The honest boundary (which way it cuts, this time)
The wiki’s standing complaint about the Farb relapse papers is that their protective “sensory” pole is exteroceptive, so the interoceptive reading is a generalization. This paper is the exception: the insula is interoception’s cortical home (insular-cortex), so here the sensory-pole-is-interoceptive claim is measured, not extrapolated. What this paper lacks instead is what those papers have — a prospective clinical outcome. The BDI correlation is cross-sectional and, worse, is contaminated by the between-groups design (MT participants both had lower BDI and were the trained/second-scanned group, so the insula-BDI link pools a within-group and a between-group source of variance). So the two limitations are complementary across the Farb trio: 2010 has the right region (insula) but a weak design (cross-sectional, confounded); 2011/2022 have strong designs (prospective, RCT) but the wrong region (vision, somatosensory). The interoception-first thesis is best supported by the trio together, and no single one of them nails it — a point worth keeping visible rather than smoothing.

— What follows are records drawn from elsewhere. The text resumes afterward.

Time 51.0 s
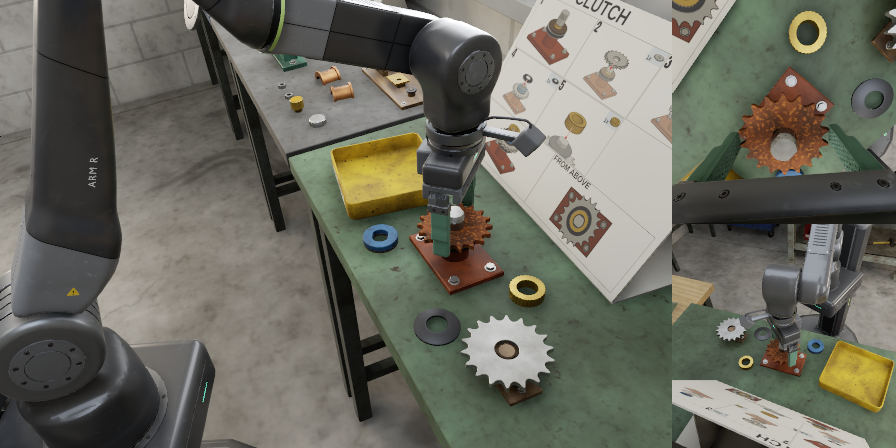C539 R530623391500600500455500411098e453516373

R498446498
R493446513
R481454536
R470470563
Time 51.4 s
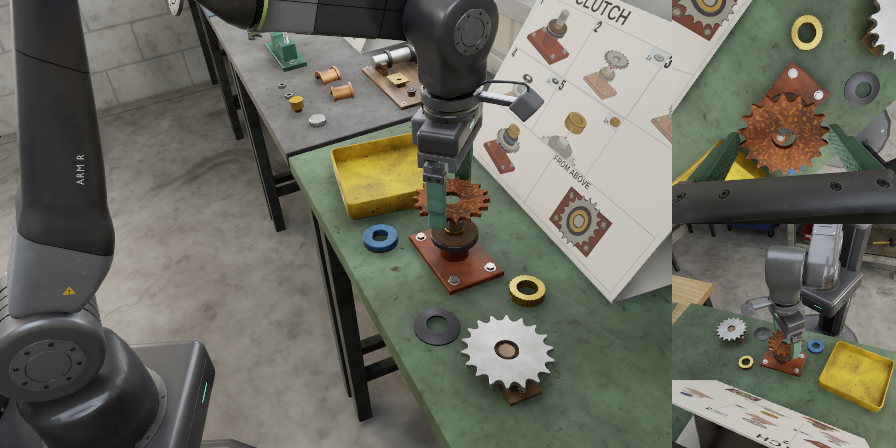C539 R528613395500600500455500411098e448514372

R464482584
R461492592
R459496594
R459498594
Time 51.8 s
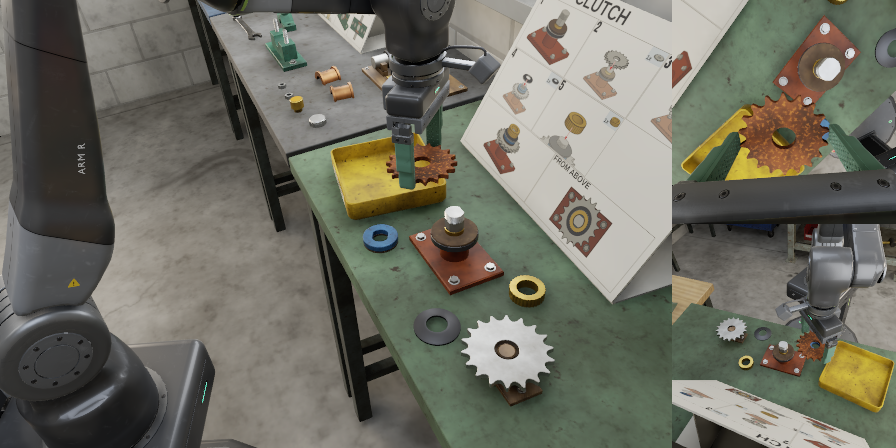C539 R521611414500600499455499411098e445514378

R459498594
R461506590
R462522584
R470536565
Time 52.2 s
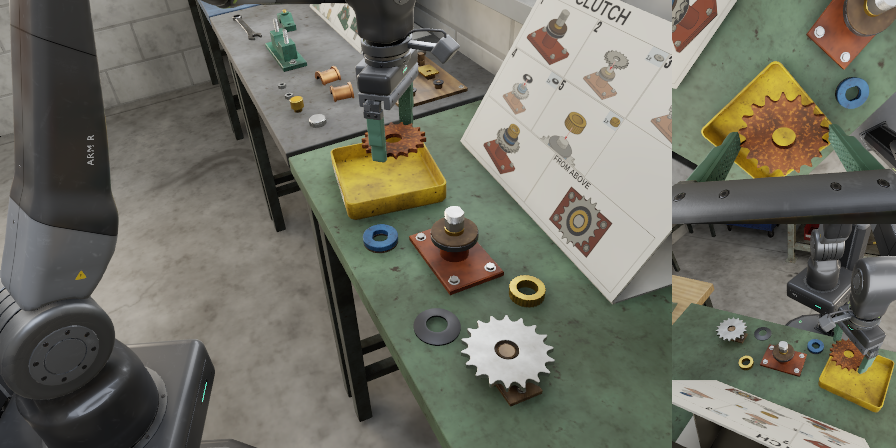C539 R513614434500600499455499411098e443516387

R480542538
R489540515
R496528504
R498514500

Relation to Farb et al. (2007)
This is the emotion-provocation companion to Farb, Segal, Mayberg et al. (2007, SCAN), the narrative-vs-experiential self-reference study the wiki cites through norman-farb and simulation-map but does not hold in raw/. 2007 showed the two self-reference modes at rest / during a labeling task; 2010 shows the same right-lateralized viscerosomatic vs. midline-elaborative split emerging under emotional challenge and being reshaped by training. The paper leans on 2007 explicitly for the interpretation that MT shifts self-representation from midline-affective toward lateral-viscerosomatic circuitry.
Provenance
Norman Farb is this wiki’s author (see norman-farb); recorded as provenance, not weighted as authority, per the convention used for farb-2011-relapse-prediction and payne-2015-somatic-experiencing. Senior author Zindel Segal is the MBCT co-developer and clinical anchor. Co-author Helen Mayberg — whose subgenual-ACC / deep-brain-stimulation work on depression underlies this paper’s reading of the BA25 finding — is a prominent figure but enters only as a co-author here and is not given her own page, following the wiki’s co-author convention (as with Adam K. Anderson). The paper declares no conflicts of interest for the authors; Mayberg reports IP-licensing income from Advanced Neuromodulation Systems.